Любочка уступила матери опустевшее супружеское ложе, а себе постелила на печи. Долго не спалось. Здесь, под закопченным потолком, было неуютно и знойно, старые лоскутные одеяла, беспорядочной кучей набросанные на печь, топорщились под простыней, словно лесные коренья, впиваясь в натруженную Любочкину спину, печной жар прожигал до самых костей. Первый раз в жизни Любочка легла спать на печке, но ни приступа сельской романтики, ни даже простого любопытства не чувствовала – только одно унижение. Любочка зло ворочалась, тщетно пристраивалась поудобнее. Не хватало воздуха, а теплые волны жара потихонечку баюкали ее, уносили с высокого этого берега в глубины сна, и она не заметила, как ее сморило, потому что и во сне казалось Любочке, будто она не может уснуть, а все ворочается на уродливой печи, разросшейся уже на весь дом, и никак не отыщет края, чтобы свесить ноги и спрыгнуть на пол. А под утро ей приснился Гербер – он улыбался многозначительно и делал ручкой, стоя на пороге большого, светлого, но незнакомого и недосягаемого дома, и за плечом его маячила библиотекарка Валя – счастливая, отвратительная, ненавистная серая мышь…
Галина Алексеевна с дороги уснула сразу, но и ее сон в ту ночь не был спокоен – из далекого могильного далека до самого рассвета грозила кривым артритным пальцем зловредная слюдянкинская ведьма, не пуская их с дочерью на вожделенную мраморную лестницу.
Обе проснулись примерно в одно время, в слезах. Только маленький Илюшенька еще сладко спал в своей кроватке.

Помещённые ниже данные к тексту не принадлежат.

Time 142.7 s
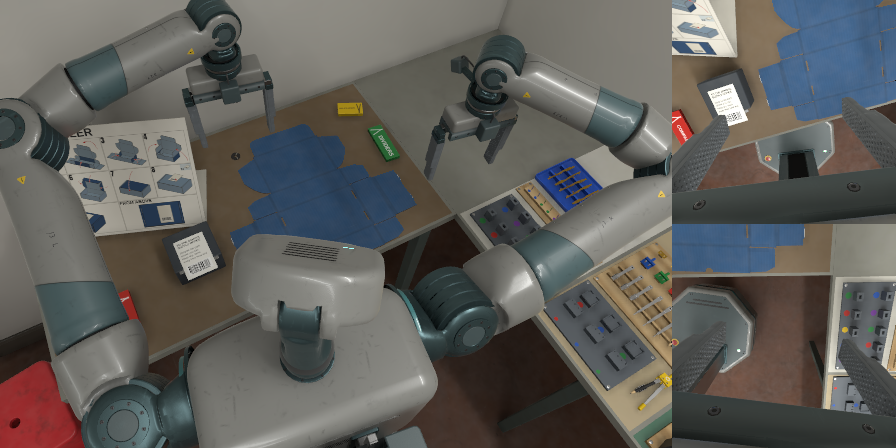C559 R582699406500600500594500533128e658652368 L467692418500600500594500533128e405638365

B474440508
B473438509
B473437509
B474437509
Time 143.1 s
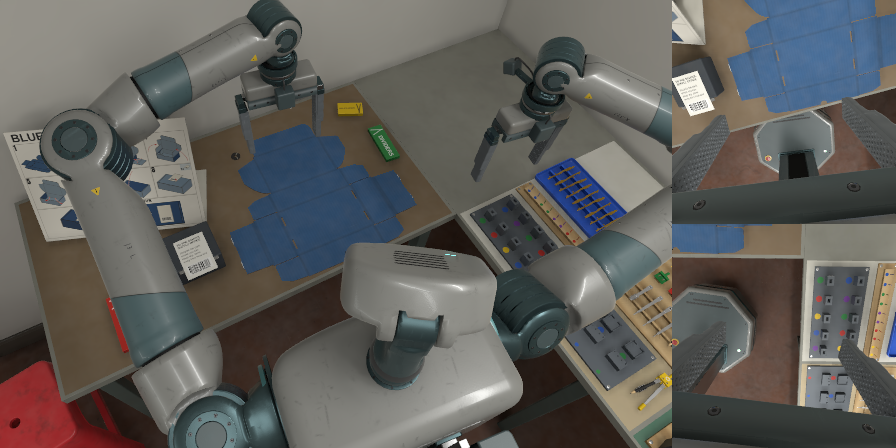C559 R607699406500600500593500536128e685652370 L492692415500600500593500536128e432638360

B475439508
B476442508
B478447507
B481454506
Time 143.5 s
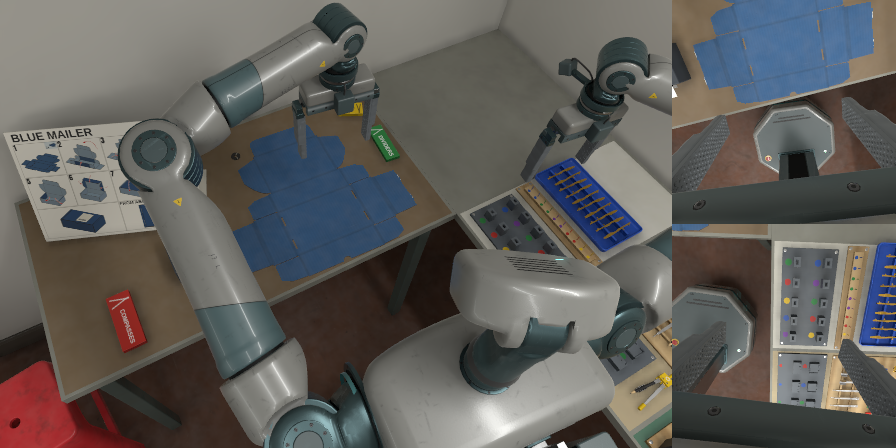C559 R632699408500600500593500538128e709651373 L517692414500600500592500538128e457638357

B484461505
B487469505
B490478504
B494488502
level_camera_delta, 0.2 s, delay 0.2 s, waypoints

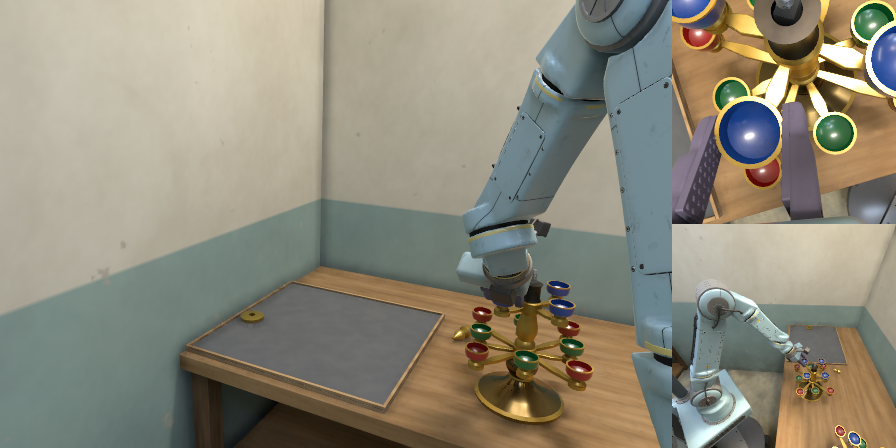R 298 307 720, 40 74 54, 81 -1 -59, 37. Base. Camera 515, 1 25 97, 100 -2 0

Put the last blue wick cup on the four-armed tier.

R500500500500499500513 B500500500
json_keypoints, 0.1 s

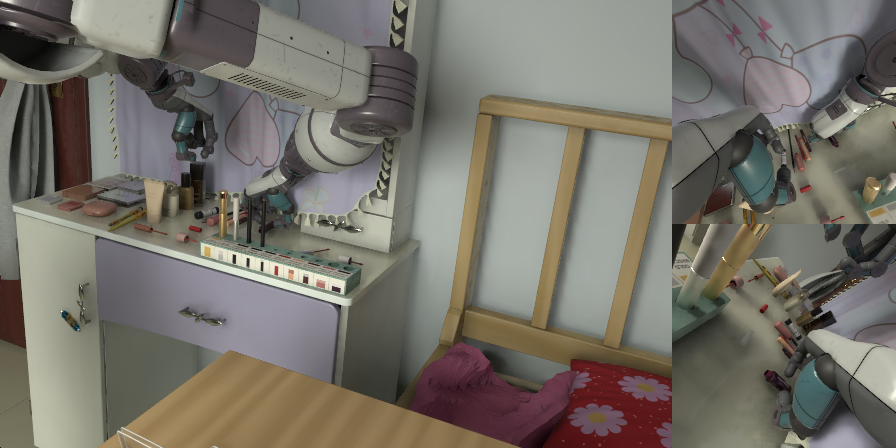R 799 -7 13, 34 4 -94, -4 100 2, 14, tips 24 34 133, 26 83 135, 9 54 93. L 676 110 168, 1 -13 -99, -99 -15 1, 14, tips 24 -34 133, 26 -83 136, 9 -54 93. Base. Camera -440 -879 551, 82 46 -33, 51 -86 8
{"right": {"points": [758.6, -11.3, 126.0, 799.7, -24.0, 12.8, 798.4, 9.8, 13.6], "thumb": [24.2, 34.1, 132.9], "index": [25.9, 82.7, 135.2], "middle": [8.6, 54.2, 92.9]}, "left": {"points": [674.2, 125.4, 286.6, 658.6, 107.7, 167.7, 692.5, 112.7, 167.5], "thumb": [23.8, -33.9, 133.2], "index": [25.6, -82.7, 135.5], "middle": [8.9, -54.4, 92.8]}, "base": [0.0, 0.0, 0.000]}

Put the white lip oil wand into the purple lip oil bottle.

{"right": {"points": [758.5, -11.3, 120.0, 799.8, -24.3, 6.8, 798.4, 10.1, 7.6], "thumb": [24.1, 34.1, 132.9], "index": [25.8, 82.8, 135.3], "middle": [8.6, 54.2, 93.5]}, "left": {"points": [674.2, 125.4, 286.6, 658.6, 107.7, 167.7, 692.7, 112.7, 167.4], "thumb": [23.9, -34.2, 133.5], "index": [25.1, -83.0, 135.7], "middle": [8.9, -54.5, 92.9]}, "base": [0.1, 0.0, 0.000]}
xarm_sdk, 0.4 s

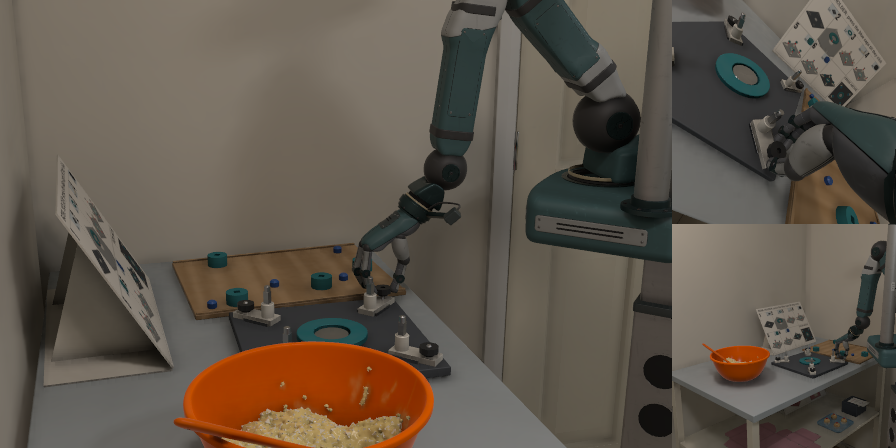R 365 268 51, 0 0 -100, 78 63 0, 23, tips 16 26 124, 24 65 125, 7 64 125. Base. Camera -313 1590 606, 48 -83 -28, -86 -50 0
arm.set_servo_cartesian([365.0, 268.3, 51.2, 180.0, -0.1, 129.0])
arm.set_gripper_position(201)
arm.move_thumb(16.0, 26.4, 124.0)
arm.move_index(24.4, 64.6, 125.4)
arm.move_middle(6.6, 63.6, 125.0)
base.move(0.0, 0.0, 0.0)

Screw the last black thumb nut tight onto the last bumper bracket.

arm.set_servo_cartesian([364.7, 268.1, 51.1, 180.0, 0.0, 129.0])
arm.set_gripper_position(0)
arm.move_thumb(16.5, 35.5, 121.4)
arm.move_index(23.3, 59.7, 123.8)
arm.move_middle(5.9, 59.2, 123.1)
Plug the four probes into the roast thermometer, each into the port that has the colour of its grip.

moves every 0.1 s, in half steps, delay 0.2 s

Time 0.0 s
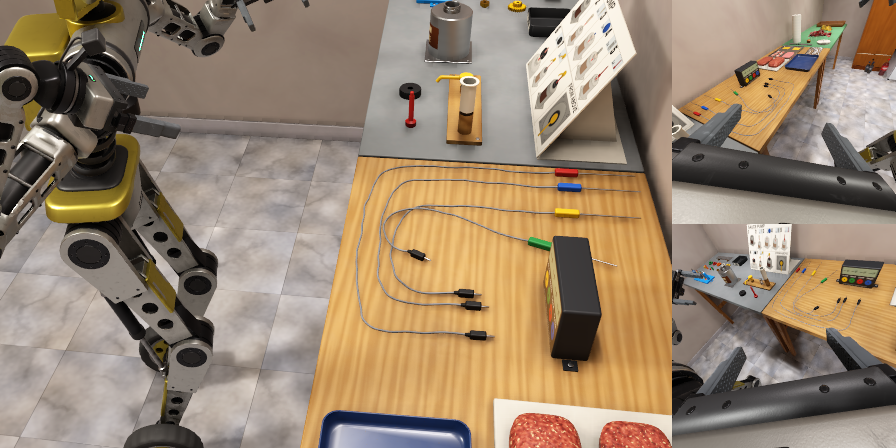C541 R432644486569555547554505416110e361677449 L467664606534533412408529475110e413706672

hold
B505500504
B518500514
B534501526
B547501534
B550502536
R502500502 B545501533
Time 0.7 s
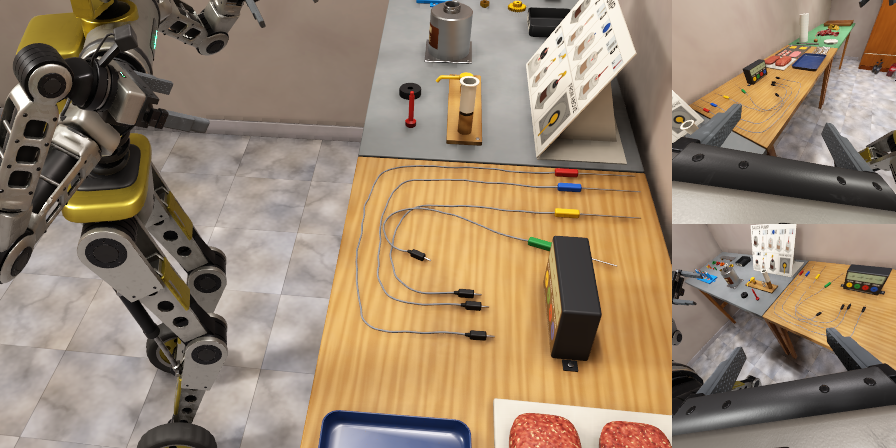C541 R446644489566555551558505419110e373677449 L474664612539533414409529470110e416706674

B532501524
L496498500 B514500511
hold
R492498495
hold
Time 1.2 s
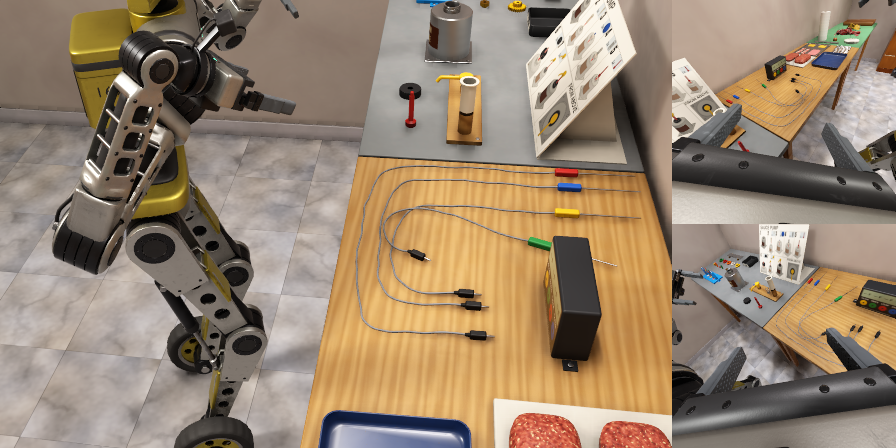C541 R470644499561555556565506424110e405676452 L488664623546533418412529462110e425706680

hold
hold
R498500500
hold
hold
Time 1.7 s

Галина Алексеевна, едва проснувшись, стала разрабатывать новый план, как образумить дочку. С великим тщанием подбирала нужные слова, искала и всё не находила подходящего примера, высчитывала дни и поступки, но ничего этого не потребовалось. В тот самый момент, когда Любочка, разбитая и ни капли не выспавшаяся, свесила стройные ножки с печи, веселый солнечный зайчик пробежал по беленому печному боку невесть по каким заячьим делам. Вскочив на изящную ступню, свисающую сверху, он остановился и задумался, и (о ужас!) под его радостным рыжим лучом Любочка увидела черный уродливый бугорок – маленькая жилка вздулась и истерично пульсировала в потоке весеннего света, разрастаясь в Любочкиных заплаканных глазах до размеров горы Эверест.